Это была украинская школа. Ближайшая русская школа находилась от нас за четыре квартала. А эта, № 6, – во дворе, прямо под балконом. И мы с мамой решили, что я буду учиться в украинской. Все предметы велись на украинском языке. На первых порах я вообще ничего не понимала, что говорит учительница. Многие украинские слова вызывали в классе дружный смех. А потом, со временем, мы разобрались и полюбили этот язык. Требования и правила в школах тогда еще были нестрогими.

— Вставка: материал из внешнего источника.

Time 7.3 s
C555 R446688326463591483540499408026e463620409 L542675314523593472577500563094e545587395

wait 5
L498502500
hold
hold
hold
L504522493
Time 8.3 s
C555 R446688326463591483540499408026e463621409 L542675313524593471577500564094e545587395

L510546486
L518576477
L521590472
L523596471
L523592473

И уроки я готовила очень редко или вообще не готовила.
Моя мама устроилась в кинотеатр имени Дзержинского работать ведущей «джаз-оркестра», который играл публике перед сеансом. И я после школы – в кино. С собой приводила полкласса. Фильмов было мало. Их так подолгу крутили, что, бывало, один и тот же фильм мы смотрели раз по пятьдесят! Сколько раз я видела фильм «Аринка», «Иван Грозный», «Истребители», «Два бойца» и, конечно, «Большой вальс»! Вот откуда тетя Валя напевала свои вальсы.
Я знала не только песни из всех этих фильмов, не только все диалоги, от «гм» до «апчхи», – я знала всю закадровую музыку. Она ночами звучала в ушах. Я ворочалась, я не могла заснуть. Ну как можно спать после «Большого вальса»?

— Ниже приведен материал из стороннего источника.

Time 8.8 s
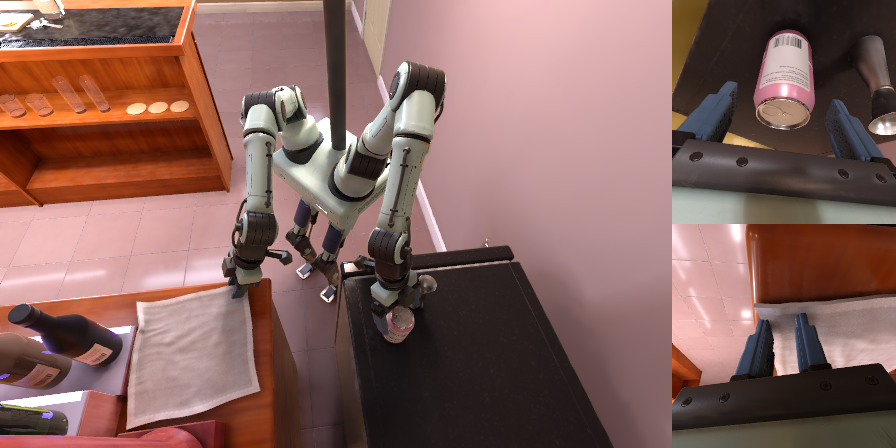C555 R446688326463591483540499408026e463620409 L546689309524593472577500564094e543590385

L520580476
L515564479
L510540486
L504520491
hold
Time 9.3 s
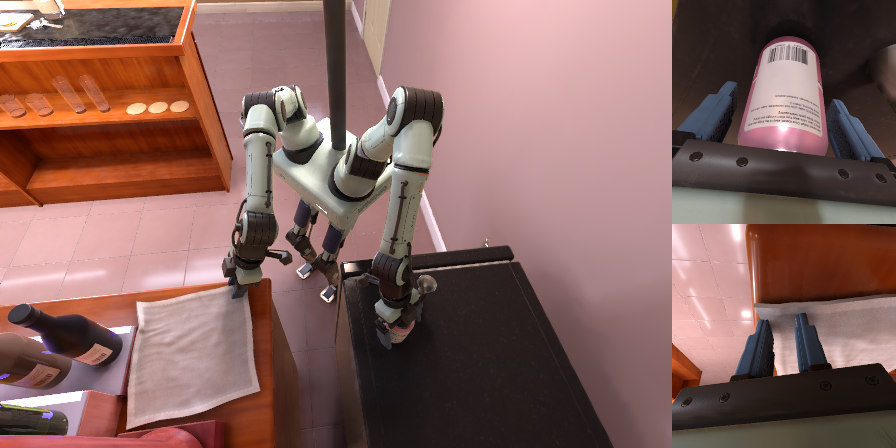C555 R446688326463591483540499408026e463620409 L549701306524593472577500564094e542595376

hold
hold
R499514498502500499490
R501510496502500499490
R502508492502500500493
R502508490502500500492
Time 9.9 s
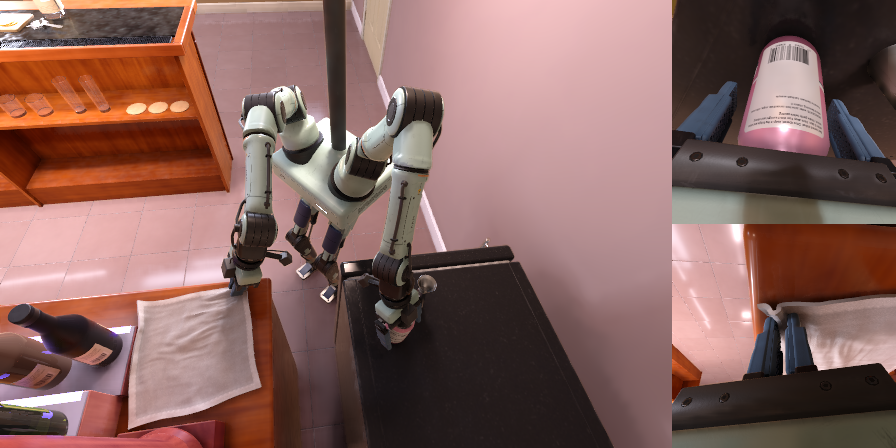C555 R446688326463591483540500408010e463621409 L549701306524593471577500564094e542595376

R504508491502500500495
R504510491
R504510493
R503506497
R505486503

Первый раз после этого фильма я поняла, что мама была права, когда говорила папе, что «Люся девочка некрасивая». Да, она права. Все так. Карла Доннер мне показалась такой чудесной! Я поняла несовместимость своих «полетов» и реального отражения в зеркале. На время я даже перестала подходить к нашему «волнистому» зеркалу. Мне было достаточно того, что у меня все пело внутри. Я переносилась в атмосферу вальса, оркестра, скрипок, я была влюблена в «красивого чернявого орла» Штрауса, танцевала с ним в белой шляпе и пела высоким голосом Карлы Доннер.
На уроках класс хохотал, а потом все дружно замирали, глядя на меня. Я просыпалась. «Что случилось? Почему смотрят на меня?» Доносился голос учительницы: «Гурченко! А ну выйдить из класу. Там у коридори соби и доспиваетэ. Шо воно такэ? Стрыбае, спивае…» Я пела… А я и не почувствовала.
И где-то в душе таилась надежда, что еще что-то со мной произойдет, я еще изменюсь, похорошею. Ведь я еще не такая большая. Я не буду такой красивой, как Карла Доннер. Это уж точно. Но я буду красивой, обязательно. По-своему.